また、LDRに限らずアットホームな雰囲気、美しい分娩室、個室のプライバシーを保つことは大切なことで、LDRに限ったものではありません。
LDR本来の趣旨は、大切な陣痛の時期を分娩室同様整った医療環境の中で、一貫して行うということなのです。
スペースメール・ラデレを紹介する前に、従来のLDR用の分娩台について説明いたしましょう。LDR用分娩台は、長い陣痛期間を快適に過ごすための工夫が強調されており、幅が広く外観を重視しベッドとしての機能を優先しています。
しかし、幅が広いということは、足を載せる支持台の幅も広くなるので、産婦は足を開きにくく、また関節に負担となります。
解剖学的に見ると、これらの分娩台の大腿を支える構造が、産婦さんのまた関節には無理な形であることがわかります。
ベッドとしての機能を重視するあまり、分娩台としての機能を低下させているのが現状です。その点、今度渡しが作成したスペースメール・ラでレは、
(1)幅が広く安定性と住居性が高い。分娩第一期の時には、産婦さんが自由な体位をとることが出来る。
(2)下肢を支える(脚受け部)機能は、人間の胎盤大腿関節(股関節)の機能を分析して人間同様3つの回転軸を利用して回転させることに成功した。

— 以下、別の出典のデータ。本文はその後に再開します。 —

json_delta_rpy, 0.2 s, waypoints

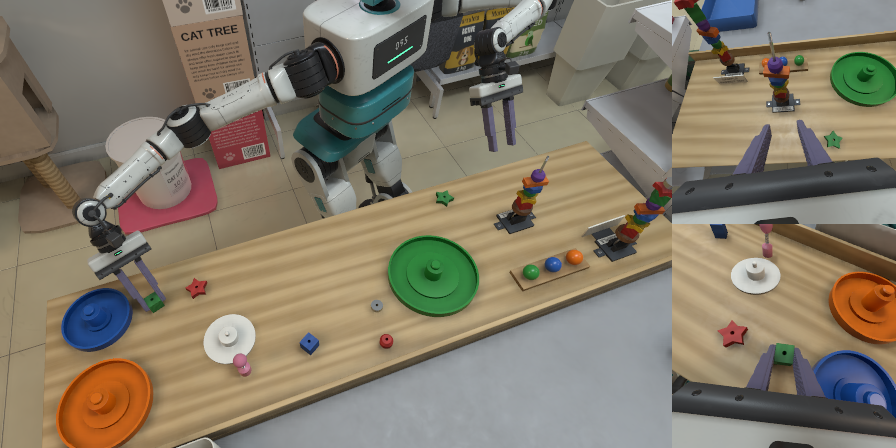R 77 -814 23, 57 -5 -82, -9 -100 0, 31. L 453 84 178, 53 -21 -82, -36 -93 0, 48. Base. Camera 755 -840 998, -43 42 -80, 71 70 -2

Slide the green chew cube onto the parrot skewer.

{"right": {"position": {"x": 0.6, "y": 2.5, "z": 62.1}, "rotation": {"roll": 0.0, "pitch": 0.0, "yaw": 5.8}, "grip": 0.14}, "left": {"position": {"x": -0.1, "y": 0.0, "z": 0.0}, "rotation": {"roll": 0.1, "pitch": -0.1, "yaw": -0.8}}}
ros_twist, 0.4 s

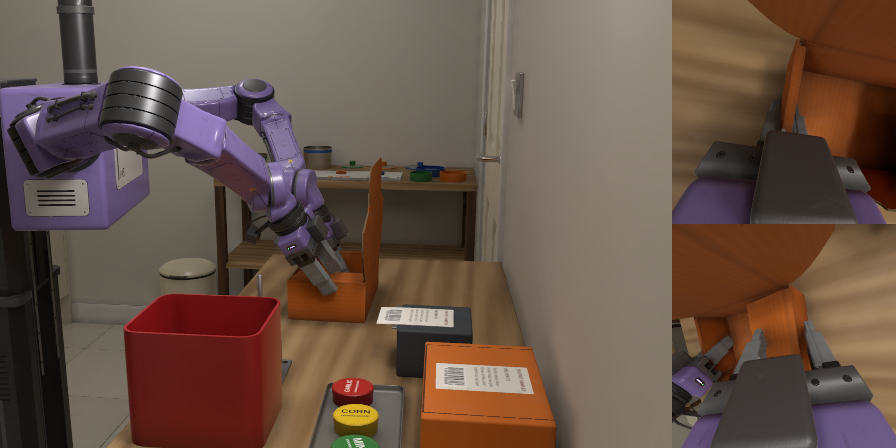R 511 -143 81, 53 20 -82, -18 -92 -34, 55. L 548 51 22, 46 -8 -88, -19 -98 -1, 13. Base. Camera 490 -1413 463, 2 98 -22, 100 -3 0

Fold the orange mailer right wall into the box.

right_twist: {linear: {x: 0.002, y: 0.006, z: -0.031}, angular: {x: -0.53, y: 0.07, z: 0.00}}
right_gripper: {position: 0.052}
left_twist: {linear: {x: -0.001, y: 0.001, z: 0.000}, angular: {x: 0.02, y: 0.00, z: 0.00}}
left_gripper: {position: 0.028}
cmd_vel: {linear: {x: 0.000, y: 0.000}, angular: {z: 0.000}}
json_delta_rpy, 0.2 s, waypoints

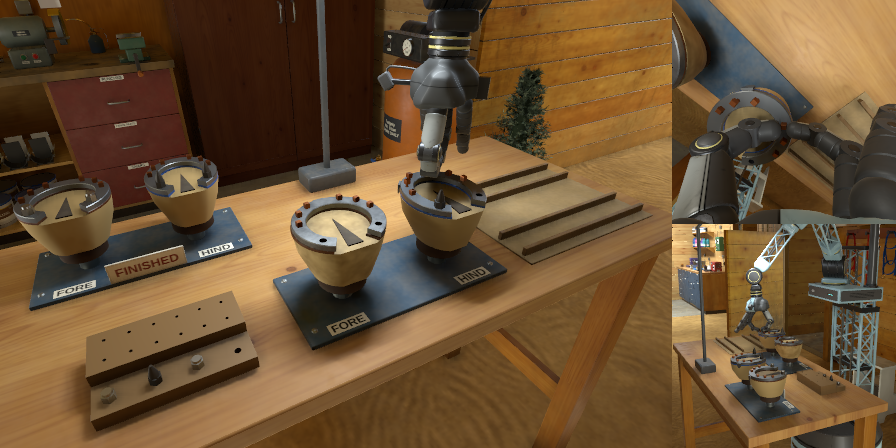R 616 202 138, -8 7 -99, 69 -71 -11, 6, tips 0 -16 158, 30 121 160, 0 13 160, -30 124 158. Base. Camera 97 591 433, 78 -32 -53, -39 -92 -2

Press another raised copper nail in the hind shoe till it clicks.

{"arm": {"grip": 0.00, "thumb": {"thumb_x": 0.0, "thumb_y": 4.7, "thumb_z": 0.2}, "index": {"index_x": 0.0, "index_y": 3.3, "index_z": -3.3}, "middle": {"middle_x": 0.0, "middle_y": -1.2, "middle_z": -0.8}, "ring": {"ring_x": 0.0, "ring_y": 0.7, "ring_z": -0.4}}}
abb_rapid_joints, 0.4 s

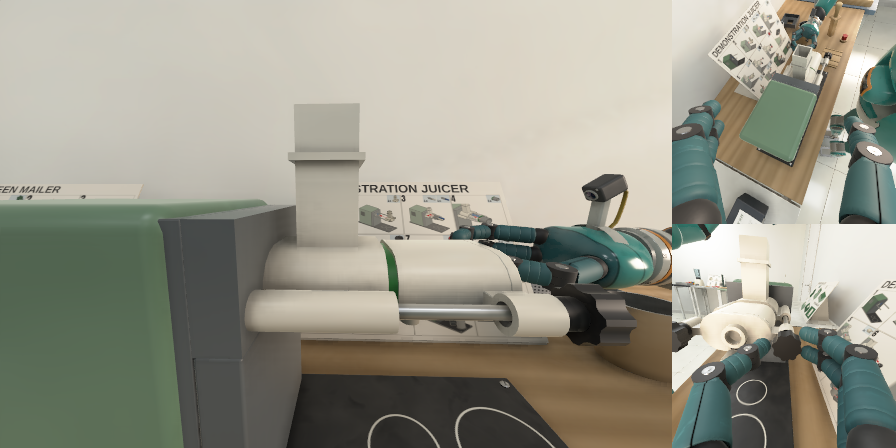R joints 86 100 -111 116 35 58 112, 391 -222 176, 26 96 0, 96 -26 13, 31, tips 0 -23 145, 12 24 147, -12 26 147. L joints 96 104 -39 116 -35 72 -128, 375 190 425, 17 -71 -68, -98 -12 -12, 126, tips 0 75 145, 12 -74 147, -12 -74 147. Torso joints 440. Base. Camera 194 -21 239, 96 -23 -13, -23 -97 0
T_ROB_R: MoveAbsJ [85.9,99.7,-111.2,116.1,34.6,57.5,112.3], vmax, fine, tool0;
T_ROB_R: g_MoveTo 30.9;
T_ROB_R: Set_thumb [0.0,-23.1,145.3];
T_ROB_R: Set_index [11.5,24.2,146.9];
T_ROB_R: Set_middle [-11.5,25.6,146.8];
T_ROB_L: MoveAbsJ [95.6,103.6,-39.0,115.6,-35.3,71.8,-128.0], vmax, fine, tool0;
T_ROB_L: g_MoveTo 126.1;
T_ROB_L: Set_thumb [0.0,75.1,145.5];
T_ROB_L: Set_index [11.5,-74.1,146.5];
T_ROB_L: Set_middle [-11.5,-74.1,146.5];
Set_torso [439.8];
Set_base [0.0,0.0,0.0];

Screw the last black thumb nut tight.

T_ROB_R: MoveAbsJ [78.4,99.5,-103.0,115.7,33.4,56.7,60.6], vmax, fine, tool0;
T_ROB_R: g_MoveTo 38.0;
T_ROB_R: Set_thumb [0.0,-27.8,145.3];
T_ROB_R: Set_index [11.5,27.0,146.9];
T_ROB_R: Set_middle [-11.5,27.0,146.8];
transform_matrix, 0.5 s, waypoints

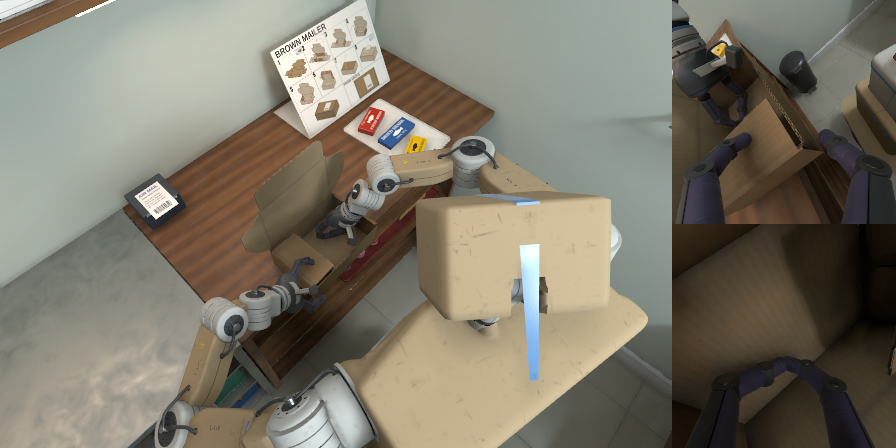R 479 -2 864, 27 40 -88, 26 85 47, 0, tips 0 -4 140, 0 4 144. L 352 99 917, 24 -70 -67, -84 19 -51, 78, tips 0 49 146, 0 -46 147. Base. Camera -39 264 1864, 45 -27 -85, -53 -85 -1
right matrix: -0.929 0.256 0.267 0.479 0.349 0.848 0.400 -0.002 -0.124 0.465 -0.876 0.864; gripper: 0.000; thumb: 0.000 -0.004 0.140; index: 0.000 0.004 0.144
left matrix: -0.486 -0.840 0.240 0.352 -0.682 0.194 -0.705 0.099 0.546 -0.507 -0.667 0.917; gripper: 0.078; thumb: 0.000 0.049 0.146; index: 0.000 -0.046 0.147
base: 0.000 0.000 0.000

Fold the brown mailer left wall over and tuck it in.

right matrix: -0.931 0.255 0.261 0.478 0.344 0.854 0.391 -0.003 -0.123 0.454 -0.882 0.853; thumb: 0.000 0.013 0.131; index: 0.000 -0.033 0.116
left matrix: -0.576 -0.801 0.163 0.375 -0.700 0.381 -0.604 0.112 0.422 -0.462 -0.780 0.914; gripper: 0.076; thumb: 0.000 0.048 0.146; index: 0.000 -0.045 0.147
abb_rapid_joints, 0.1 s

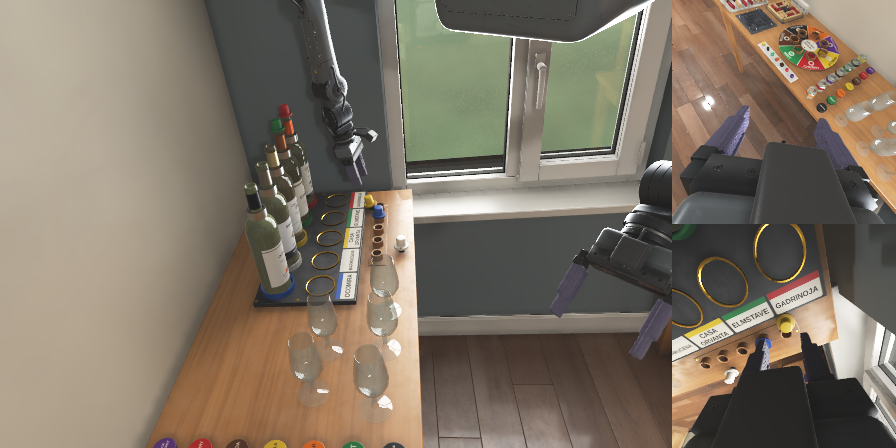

その結果、足を広げるとか、お腹のほうに引き付けるなど、下肢の動きを大変スムーズに行うことが出来るようになった。
(3)脚受け部の動きに連動して、お尻を受ける台(臀部受け)が動き、分娩第二期には、お尻に沿う形になり、お尻が安定し下のほうへずれない。
(4)産婦さんの意思で、イキミ時、砕石位から蹲踞(そんきょ)位(しゃがむ)に移行できる
(5)ベッドの下1/3の部分は、切り離すことができるようになっており、分娩直後で歩行が困難な産婦を、病室に移動するストレッチェーとして使用できる。
(6)また、分娩直後の新生児の処置台としても幅が広く最適で可能である。
などなど、スペースメール・ラデレには以上のような特徴があります。形は美しく、台は低い位置に下降でき、大腿受けが分娩台に自動的に収納されますので、産婦さんは、低い位置で正面から分娩台に座ることができます。
産婦さんが座ると、大腿受けは、自動的に上昇し足を分娩に適した砕石位に持って行きます。
イキム時は、足を自分の意思で胸の方に引き付けることができますので、しゃがむようなかっこうで座るようになります。
今までのスペースメールに比べて本当に楽で、美しく、理屈にあったお産ができるようになりました。